Language Extensibility #1319

Open christopheranderson opened 7 years ago

christopheranderson commented 7 years ago

GOALS

Primary Goal

SCENARIOS

BASIC JAVA FUNCTION

A customer needs to run a Functions implemented in Java.

  1. They upload a .jar and function.json into a given Function directory.
  2. The function.json contains a timer trigger and a queue output binding.
  3. The function.json does not contain a scriptFile or entryPoint setting.
  4. The Java based Function implemented an SDK provided by a built-in Java host. When their function is triggered, the host invokes the Function via a built-in Java host environment. The function produces an output for the queue, which the built-in Java host provides the script host.

BASIC NODE.JS FUNCTION

A customer needs to run a Function implemented in JavaScript or which has been transpiled to JavaScript

  1. They upload a .js file and a function.json to a given Function directory.
  2. The function.json contains a just trigger and binding data.
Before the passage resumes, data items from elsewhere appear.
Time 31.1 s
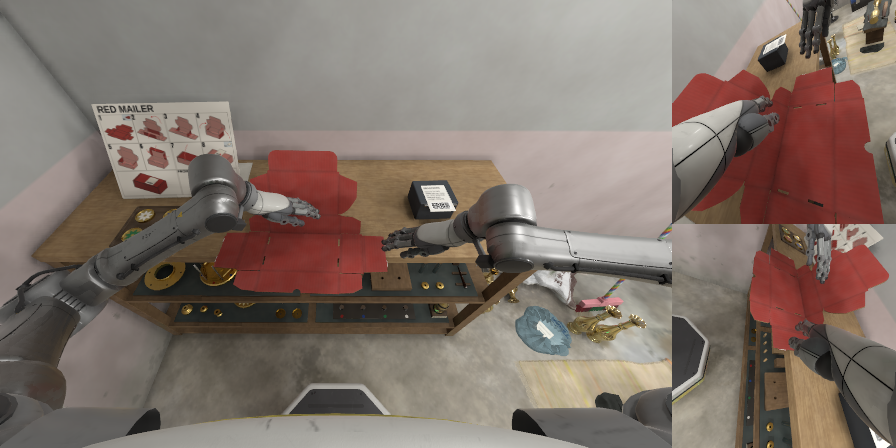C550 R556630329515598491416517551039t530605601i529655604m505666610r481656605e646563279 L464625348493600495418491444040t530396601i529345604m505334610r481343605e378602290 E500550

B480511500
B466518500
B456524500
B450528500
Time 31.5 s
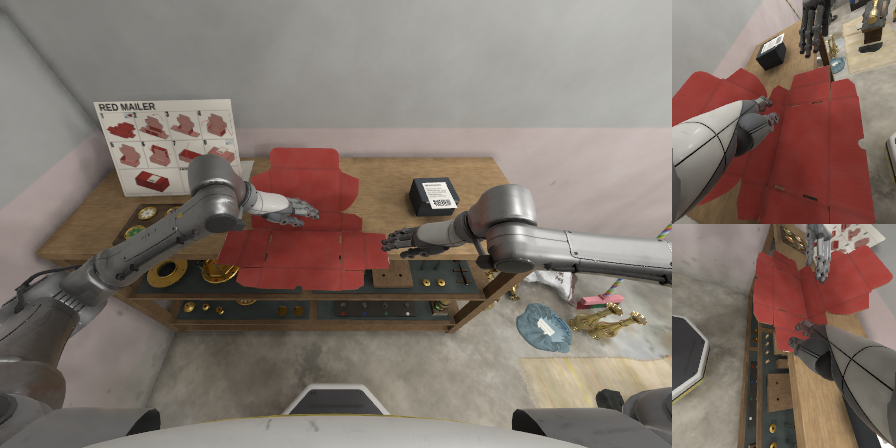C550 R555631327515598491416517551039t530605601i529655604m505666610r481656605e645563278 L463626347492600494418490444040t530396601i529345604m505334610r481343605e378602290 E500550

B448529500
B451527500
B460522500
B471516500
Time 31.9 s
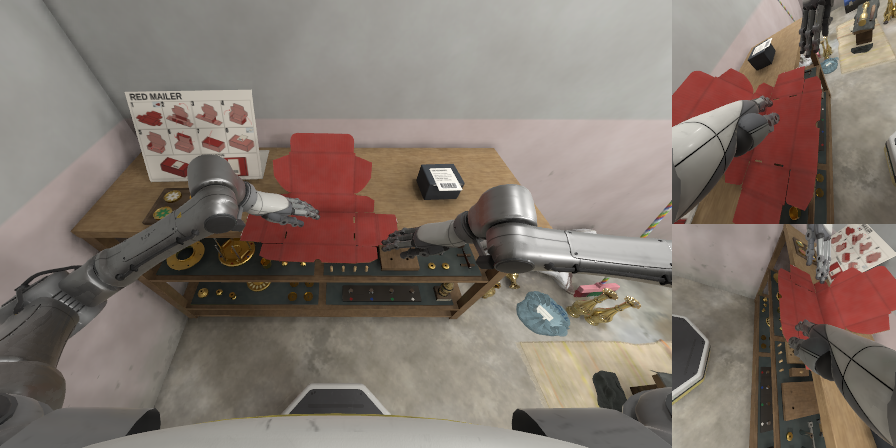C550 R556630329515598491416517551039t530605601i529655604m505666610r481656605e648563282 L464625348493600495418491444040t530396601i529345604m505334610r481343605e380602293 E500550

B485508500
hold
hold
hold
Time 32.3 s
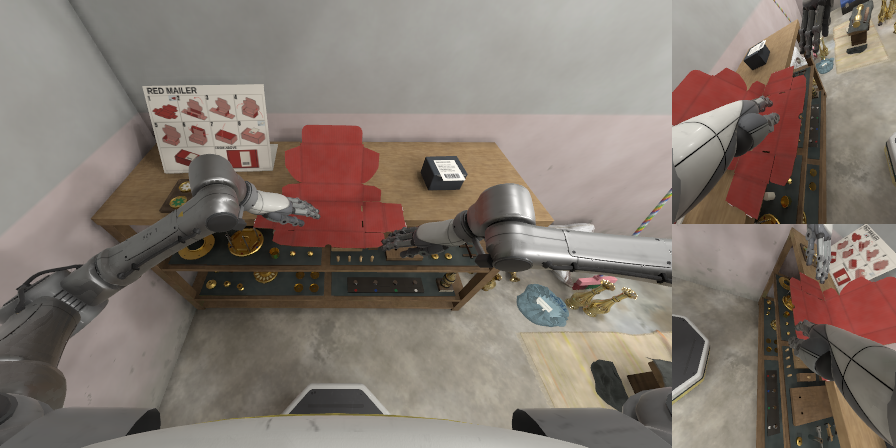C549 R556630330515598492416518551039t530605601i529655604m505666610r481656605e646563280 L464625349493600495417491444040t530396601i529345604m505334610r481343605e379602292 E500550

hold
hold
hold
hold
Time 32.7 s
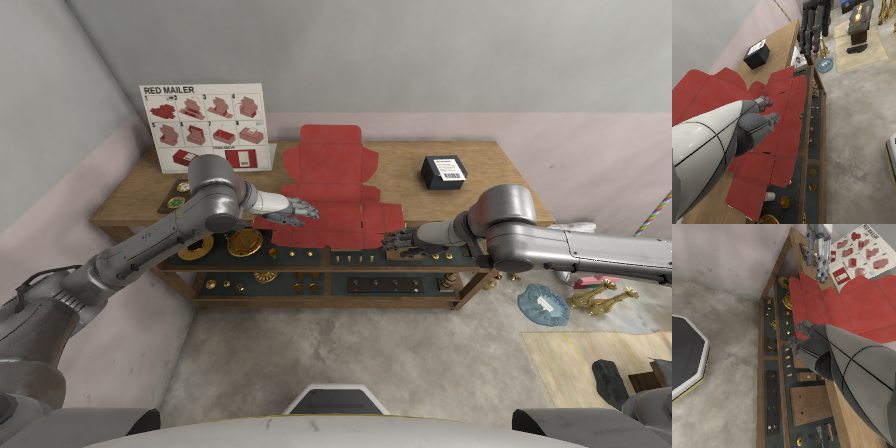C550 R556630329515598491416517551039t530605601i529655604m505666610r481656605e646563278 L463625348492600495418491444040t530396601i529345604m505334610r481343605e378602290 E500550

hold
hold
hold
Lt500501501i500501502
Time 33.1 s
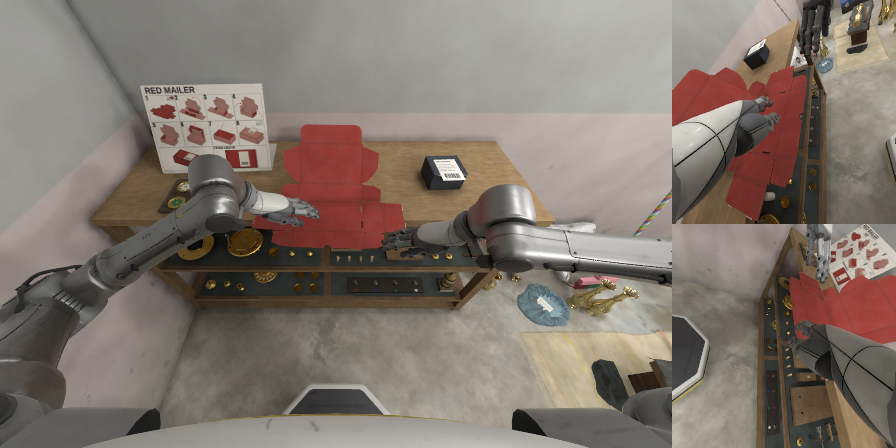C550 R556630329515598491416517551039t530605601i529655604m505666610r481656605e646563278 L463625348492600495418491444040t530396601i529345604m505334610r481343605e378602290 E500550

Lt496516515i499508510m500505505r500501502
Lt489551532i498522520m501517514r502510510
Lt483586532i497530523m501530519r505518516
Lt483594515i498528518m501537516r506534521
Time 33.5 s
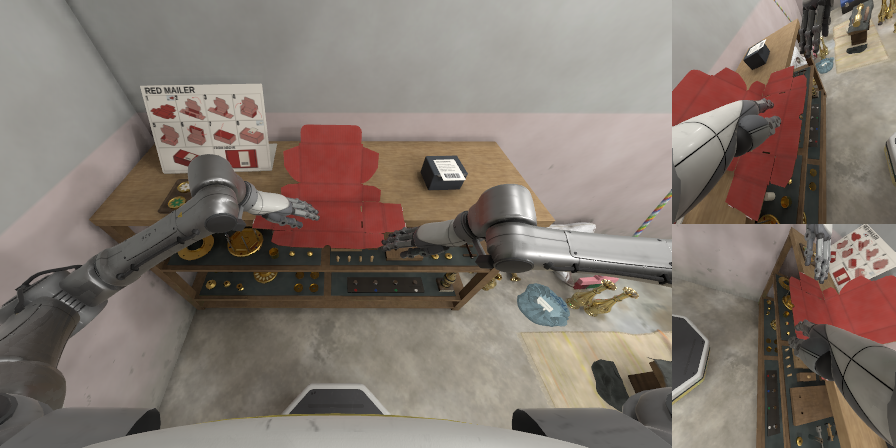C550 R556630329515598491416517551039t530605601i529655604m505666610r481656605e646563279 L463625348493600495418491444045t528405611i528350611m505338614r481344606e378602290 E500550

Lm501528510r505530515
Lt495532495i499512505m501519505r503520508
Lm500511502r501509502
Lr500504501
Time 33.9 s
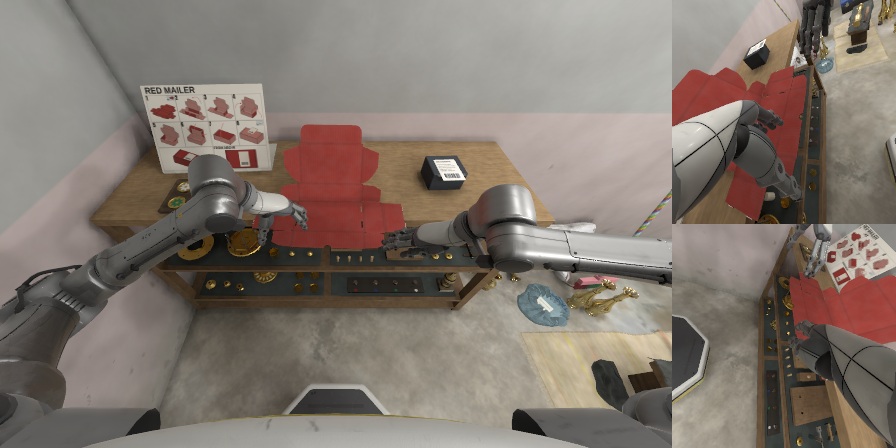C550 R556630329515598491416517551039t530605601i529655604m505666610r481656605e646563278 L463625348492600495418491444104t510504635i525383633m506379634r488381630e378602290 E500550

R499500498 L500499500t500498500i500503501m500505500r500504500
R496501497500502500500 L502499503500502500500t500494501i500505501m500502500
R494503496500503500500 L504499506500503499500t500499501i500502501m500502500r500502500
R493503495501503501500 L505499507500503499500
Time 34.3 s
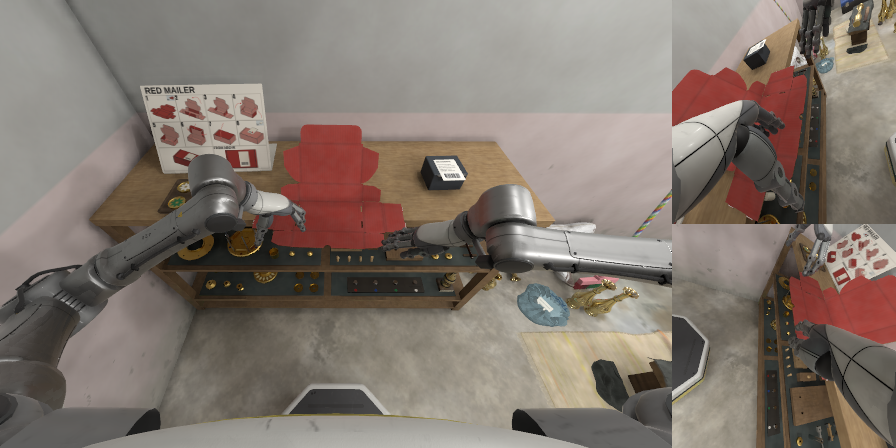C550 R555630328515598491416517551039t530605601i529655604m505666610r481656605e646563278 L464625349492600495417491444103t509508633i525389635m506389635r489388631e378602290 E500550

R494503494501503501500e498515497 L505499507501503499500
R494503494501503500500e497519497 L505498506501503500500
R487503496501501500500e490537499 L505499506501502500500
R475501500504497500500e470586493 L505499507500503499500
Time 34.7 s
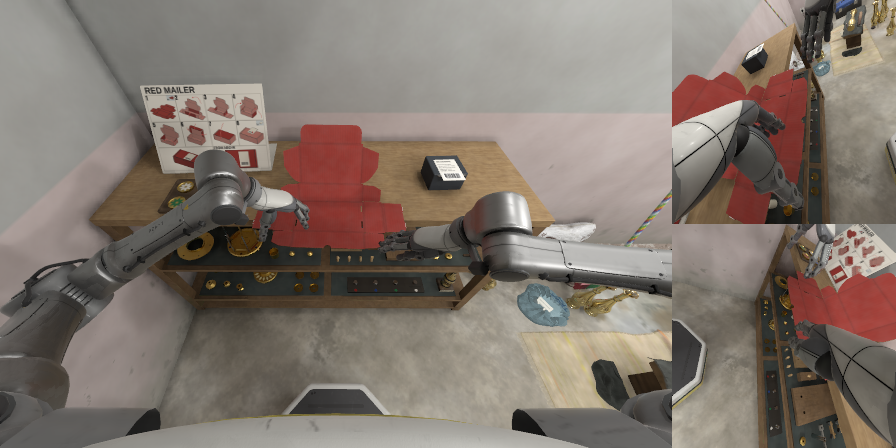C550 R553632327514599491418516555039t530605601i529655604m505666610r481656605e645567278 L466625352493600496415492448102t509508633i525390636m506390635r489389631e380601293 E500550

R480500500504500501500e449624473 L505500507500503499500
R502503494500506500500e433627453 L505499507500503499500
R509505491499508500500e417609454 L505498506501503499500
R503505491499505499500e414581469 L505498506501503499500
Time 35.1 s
It does NOT contain scriptFile or entryPoint.
  3. The .js file exports a single method on an object or provides a default export.

    • [ ] WIP

DEFINITIONS

  1. Runtime/Host – Azure WebJobs SDK Script Host
  2. Language worker/worker – The external process running functions in various languages/frameworks
  3. Message broker – Handles communication between the “host” and the “language worker”

REQUIREMENTS

HIGH LEVEL REQUIREMENTS

Category Priority Requirement Notes
Host 0 Host must be able to send messages to the language worker triggering executions
Host 0 Host must be able to manage the process hosting the language worker.
Host 1 Host should use a mutli-framework/language IDL/API to define message types Recommend using ProtoBuf
Host 1 Host should use a securable protocol with implementations available in a variety of languages Recommend using gRPC
Host 1 Host should be able send data from input bindings (including trigger) to the language worker
Host 1 Host should be able to receive data from output bindings from the language worker
Host 1 Host should be able to receive streaming logs from the language worker
Host 1 Host should provide ability to have “built-in” language workers for various frameworks which load a customer’s Functions from framework specific files
Host 2 Host should provide ability to specify a custom language worker
Host 3 Host should be able to provide graceful warning to the language worker that there is a shutdown
Host 3 Host should be able to request a timeout for a given function running on a language worker
Host 3 The host should be able to receive an ACK that the Function has been terminated safely.
Host 3 If the language worker does not ACK a safe shutdown, the host should perform a shutdown of the language worker.
Portal 1 Portal should handle scriptFile pointing at a file not in a given Functions directory
Portal 1 Portal should handle binary/non-human readable content gracefully

MESSAGE TYPES

SUPPORTED DATA TYPES FOR BINDINGS

BINDING METADATA

INVOCATION LIFECYCLE MANAGEMENT

START

  1. The host should communicate with the language worker to invoke the Function
  2. The language worker should start a function execution when it received a new invocation message

COMPLETE

ERROR

TIMEOUT

  1. A language worker should handle Function timeout/cancelation messages
  2. A language worker should ACK if the Function gracefully timed out based on a configurable grace period
  3. A language worker should provide a means for a Function to be notified of graceful shutdown
  4. The host should send the timeout/cancelation message for a given Function execution to the language worker processing it
  5. A language worker should wait for an ACK for a configurable grace period
  6. The grace period should be configurable via the host.json (timeoutGracePeriod)
  7. The grace period can be overridden per Function via function.json (timeoutGracePeriod)
  8. The default grace period should be 1 second

FUNCTION LIFECYCLE MANAGEMENT

LOAD

UNLOAD

FUNCTION LOGGING

LANGUAGE WORKER LIFECYCLE MANAGEMENT

LANGUAGE WORKER RESOLUTION

LANGUAGE WORKER LOGGING

LOGGING PIPELINES

Categories:

  1. Message broker
  2. Stderr
  3. Crash dump to a logs directory

EVENTS

CATASTROPHIC FAILURE LOGGING

  1. Log to $env:HOME/logFiles/… /functions/worker/{name}/
    • Possibly this is a startup argument as well (makes CLI easy)

HOST LOGGING

EVENTS

christopheranderson commented 7 years ago

Need to address stream support for this: https://github.com/Azure/azure-webjobs-sdk-script/issues/1361

jnevins-gcm commented 7 years ago

So you're going to build another version of .net remoting that's cross platform and cross process? You might want to rethink this

logiclrd commented 7 years ago

@jnevins-gcm Given that one of the requirements is that it be possible to write functions in Java or as Node.js scripts, in addition of course to the current .NET model, all with a common front-end interface & management infrastructure, I am curious to know what you would propose instead. Designing a remoting infrastructure that provides the functionality required in a manner that is easy to implement in a variety of languages seems entirely reasonable to me.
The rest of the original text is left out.